Looking forward to the next group discussion too!

30elenchus
Mrz. 14, 2014, 11:59 am

That's great, congrats amysisson! Will be interesting to hear the voices used ....

31Tumler100
Mrz. 15, 2014, 12:38 pm

Loved Fella Down a Hole, especialle the end.
The possible faith of the missing teacher where not lost on me.
The ambigious, yet clear cut end of Sarah Anne's story made my mind sparkle with delight.

Congratulations, here's a toast for your podcast

32amysisson
Mrz. 30, 2014, 9:44 pm

>31 Tumler100:

Thanks, Tumler100!

33amysisson
Jul. 8, 2014, 3:48 pm

I had meant to post a link to the podcast of this story, which came out a few weeks ago:

http://toastedcake.com/2014/06/toasted-cake-112-fella-down-a-hole-by-amy-sisson....

I really love the way Tina Connolly read it.
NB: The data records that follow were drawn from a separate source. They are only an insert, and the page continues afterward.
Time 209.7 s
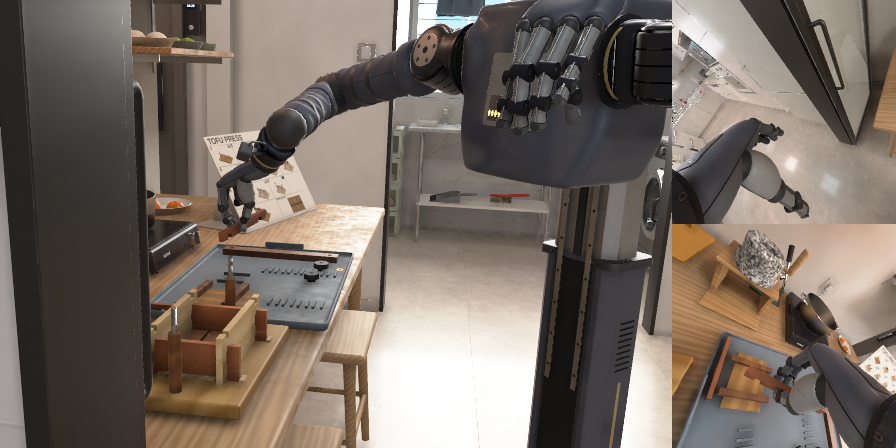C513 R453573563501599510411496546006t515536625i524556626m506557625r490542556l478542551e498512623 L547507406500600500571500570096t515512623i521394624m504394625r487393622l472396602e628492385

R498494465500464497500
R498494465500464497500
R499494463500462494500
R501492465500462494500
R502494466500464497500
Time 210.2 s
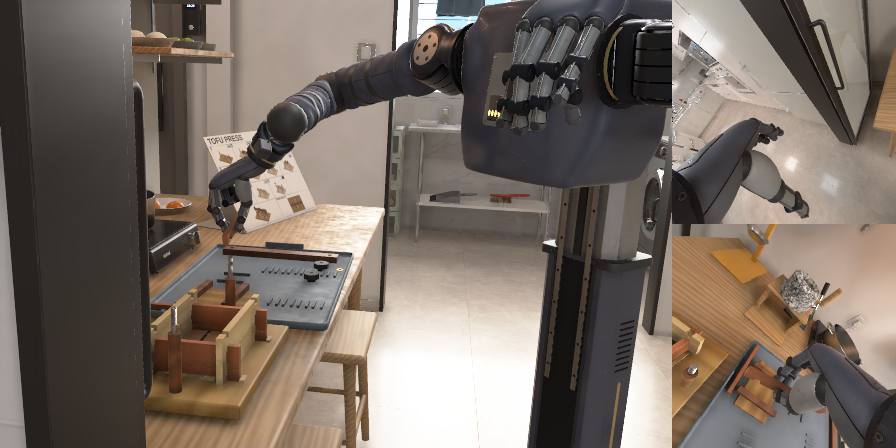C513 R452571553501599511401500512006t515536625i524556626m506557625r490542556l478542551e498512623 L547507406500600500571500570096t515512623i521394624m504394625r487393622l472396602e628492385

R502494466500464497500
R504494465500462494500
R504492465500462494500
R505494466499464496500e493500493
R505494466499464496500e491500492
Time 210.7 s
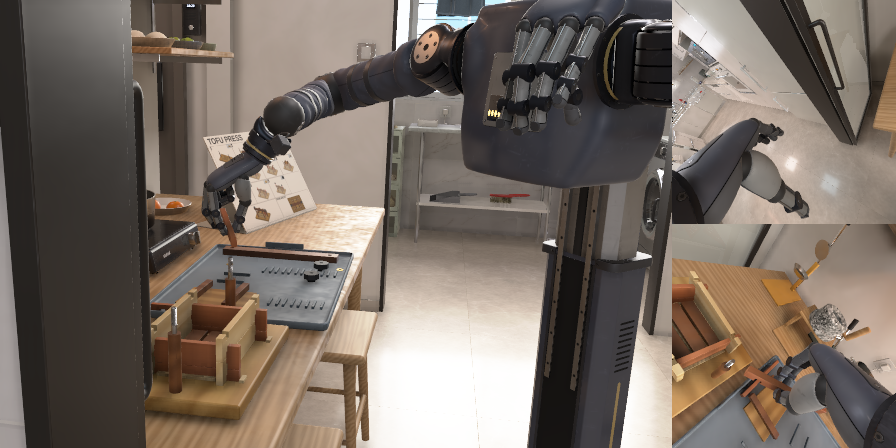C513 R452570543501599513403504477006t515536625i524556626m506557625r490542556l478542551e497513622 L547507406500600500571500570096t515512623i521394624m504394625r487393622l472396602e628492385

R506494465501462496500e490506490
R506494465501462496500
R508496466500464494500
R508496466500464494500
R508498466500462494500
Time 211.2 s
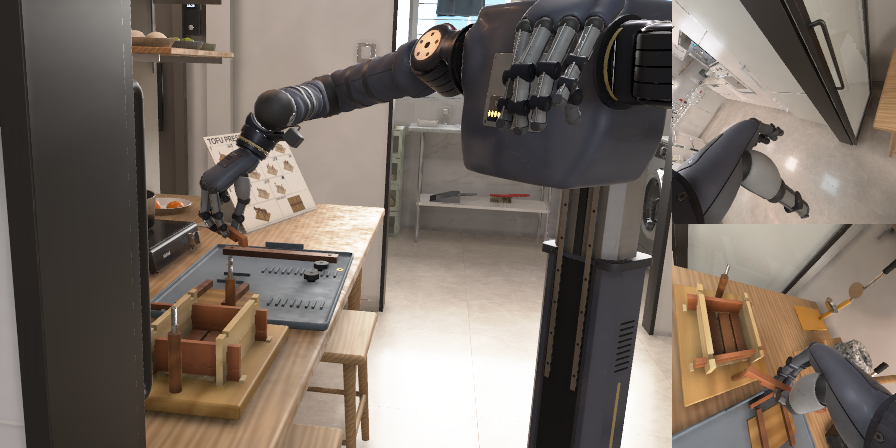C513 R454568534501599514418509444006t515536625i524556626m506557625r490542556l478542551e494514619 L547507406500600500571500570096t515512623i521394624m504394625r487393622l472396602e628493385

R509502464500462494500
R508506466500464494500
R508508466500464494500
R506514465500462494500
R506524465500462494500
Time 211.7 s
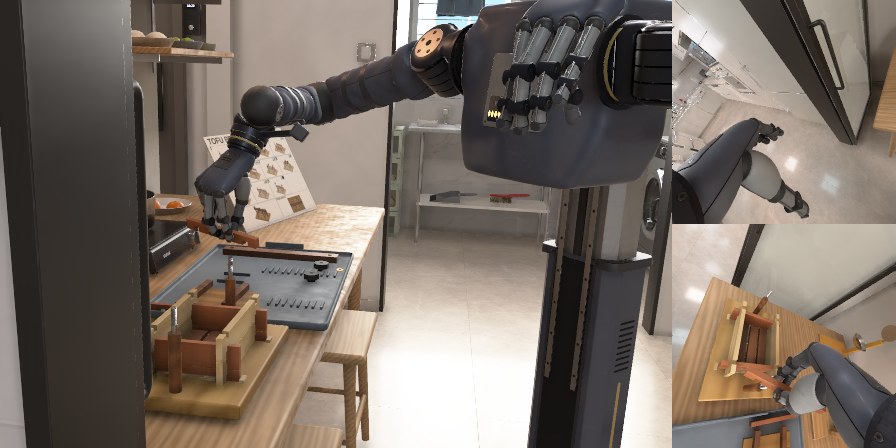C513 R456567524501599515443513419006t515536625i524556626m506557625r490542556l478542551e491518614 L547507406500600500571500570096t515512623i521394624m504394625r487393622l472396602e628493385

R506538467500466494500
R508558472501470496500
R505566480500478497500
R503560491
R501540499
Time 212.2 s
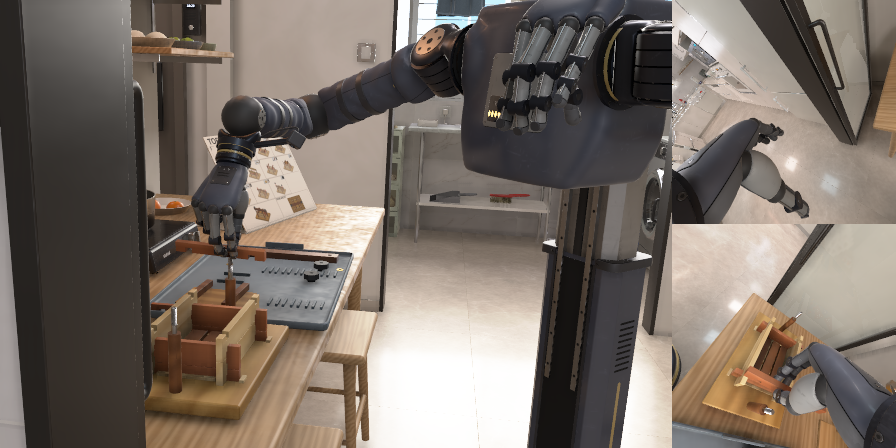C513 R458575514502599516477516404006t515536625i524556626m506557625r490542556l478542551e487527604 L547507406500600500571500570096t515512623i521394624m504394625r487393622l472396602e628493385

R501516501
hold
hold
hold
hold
She notes at the end that she did not attempt an Australian accent, but I think the way she did it worked very well.

34amysisson
Bearbeitet: Okt. 13, 2015, 12:13 am

I hope it's alright to resurrect this Hobnob topic long enough to say that my story "Minghun", which we discussed above, is now also out as a podcast at Glittership. The reader does a lovely job, especially in pronouncing the title and the Chinese names in a way far more authentic than I could.

http://www.glittership.com/2015/10/07/episode-17-minghun-by-amy-sisson/

35LShelby
Okt. 19, 2015, 4:42 pm

Congrats on the podcasts, Amy. They sound great!